Move structure and hash tables

[gaard]

Gcc lete get away with it, even allowing me to initialize the fields on construction, but msvc said no way. Something about bit fields of different types.

Can you show the code for the type declaration of the bitfield and the assignment?

Something like

struct TTEntry {
u64 key : 48 = 0;
u8 bound : 2 = 0;
u8 age : 6 = 0;
u8 depth;
i16 score, value;
u32 move;
}

Gcc gives me a nice even sizeof 16 without any explicit packing.

[Ras]

Code: Select all

struct TTEntry {
    u64 key : 48 = 0;
    u8 bound : 2 = 0;
    u8 age : 6 = 0;
    u8 depth;
    i16 score, value;
    u32 move;
}

Maybe the problem is that the bitfield base types for the first eight bytes are incompatible. You could try it like this:

Code: Select all

struct TTEntry {
    u64 key : 48 = 0;
    u64 bound : 2 = 0;
    u64 age : 6 = 0;
    u64 depth : 8;
    i16 score, value;
    u32 move;
}

Also, please note that this way of initialisation requires C++20. Neither earlier C++ nor C can do it this way. I would keep data type declaration and initialisation separate anyway to avoid superfluous initialisation.

[diep]

I see a lot of effort going towards packing a move in 16 bits to save space in the hash table or even for general use. But then you need special functions to determine, with the board state, whether a move is castling (although this one may be as simple as abs(orig - dest) == 2), en passant, capturing, promotion piece, etc. I suppose some of those can be encoded in the remaining 4 bits of a 16-bit move, but usually not all of them. An extra 16 bits also leaves room for flags like direct check, reveal check, etc. Has anyone every measured performance between the two schemes, that is, 16-bit move versus 32-bit. Is there any reason to believe the difference is worth more than a couple of Elo?
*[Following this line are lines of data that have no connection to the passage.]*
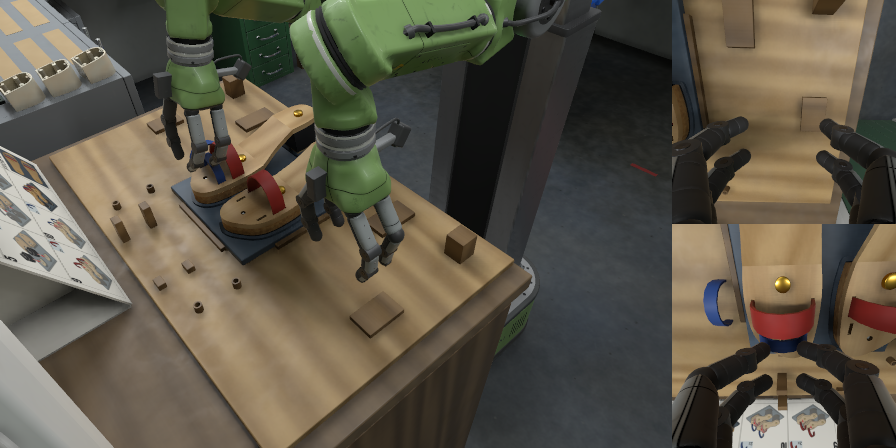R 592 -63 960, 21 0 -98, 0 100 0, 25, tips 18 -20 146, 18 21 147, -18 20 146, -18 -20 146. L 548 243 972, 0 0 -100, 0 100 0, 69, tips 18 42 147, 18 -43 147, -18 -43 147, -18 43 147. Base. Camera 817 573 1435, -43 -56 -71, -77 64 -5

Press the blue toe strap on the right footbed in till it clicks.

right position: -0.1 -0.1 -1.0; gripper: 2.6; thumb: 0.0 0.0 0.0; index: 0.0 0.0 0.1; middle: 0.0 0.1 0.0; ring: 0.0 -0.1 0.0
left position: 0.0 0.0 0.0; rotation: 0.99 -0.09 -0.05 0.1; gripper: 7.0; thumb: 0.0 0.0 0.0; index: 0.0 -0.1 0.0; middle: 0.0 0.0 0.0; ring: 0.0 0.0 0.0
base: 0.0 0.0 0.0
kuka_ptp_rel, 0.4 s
Well didn't follow latest developments here yet oldie diep - you really can mess up with hashtables. Boy the 2012 diep sure i f'ed up there with yet another hashtable attempt in how to store where and how to probe. Idea was good implementation sucked. And it all is al ot of work.
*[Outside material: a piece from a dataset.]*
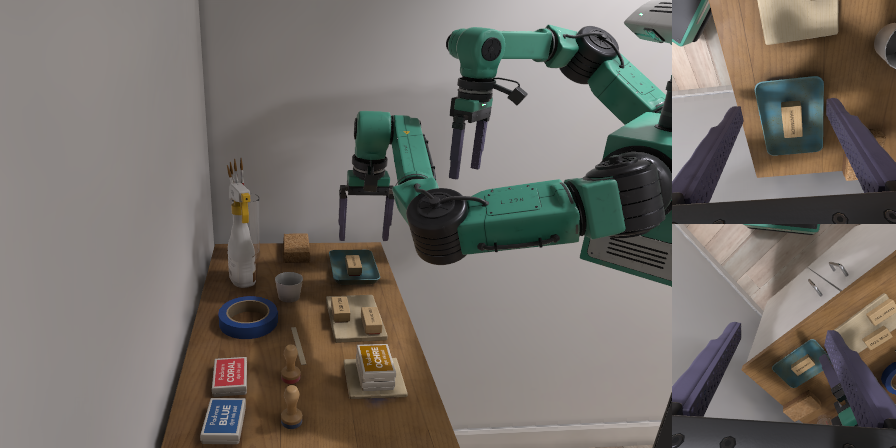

Yet the structure itself. It has to do with how the RAM works. Not sure about DDR4 there, but ddr3 can abort a read after reading just 32 bytes.
So if you do several probes and you manage to keep it shorter there by quite some bytes it is worth it.

If i look in diep's source i see that every year basically i toyed with a new hashtable implementation for the transpositiontable (not to confuse with evaluation table nor pawn hashtable nor other hashtables). In 2006,2007,2008 i see different versions

Here is how i stored for example in 2008:

dword1 = 32: hash
dword2 = 20:score 8:age 4:flags
dword3 = 21:sicfm algorithm 6: sicfm-delta-depth 5:reductionsdone
dword3a = 20:sortscore 12:empty
dword4 = 20:eval 6:movdepth 6:scoredepth
dword5 = 15:move 2:bound 15:hash (inverse side)
flags : matethreat, pvsingularmove, egtbscore, SideToMove
bound: istruebound, isbetabound

decoding: dword1 = dword1' XOR dword4;
dword5 = dword2' XOR dword5;
dword2,dword3,dword4 get stored unchanged of course

So in total it's 6 dwords of 32 bits. In total 24 bytes per entry. In that 2008 implementation i'm doing 8 probes.
So that's a total of 24 x 8 = 160+32 = 192 bytes in total. With DDR3 that's 3 cachelines obviously.

The sortscore is stored because for example in alfa nodes (nodes where score was <= alfa) we want to sort better. It's pretty complex to get that well to work but can deliver you hundreds of elopoints with an engine - and sure against some significant slowdown linearly.

the sicfm algorithm i invented start this century and works way more complex. Also improves the sorting. It has to do with detecting draw scores and avoiding storing drawscore bugs into hashtable. And if you do then annotate you do it. Tricky to get bugfree. Yet also would improve sorting code a lot.

The rest you guys can work out.

p.s. note that the reason why many engines that forward prune last 9 plies or so in pretty hard manner by simply doing
if( depthleft <= 9 && !incheck && eval >= beta ) then return eval;

That hard forward pruning doesn't mess up your sorting further back in the search as you get a pretty good score estimate back. So it improves move ordering versus many engines that do not forward prune yet use a nullmove there. The nullmove does mess up sorting a lot - even though it's better to do than hard forward pruning. Yet you need to correct your sortscores then. It's a mixture of hashtables, nullmove scores and draw scores you have to correct in <= alfa nodes.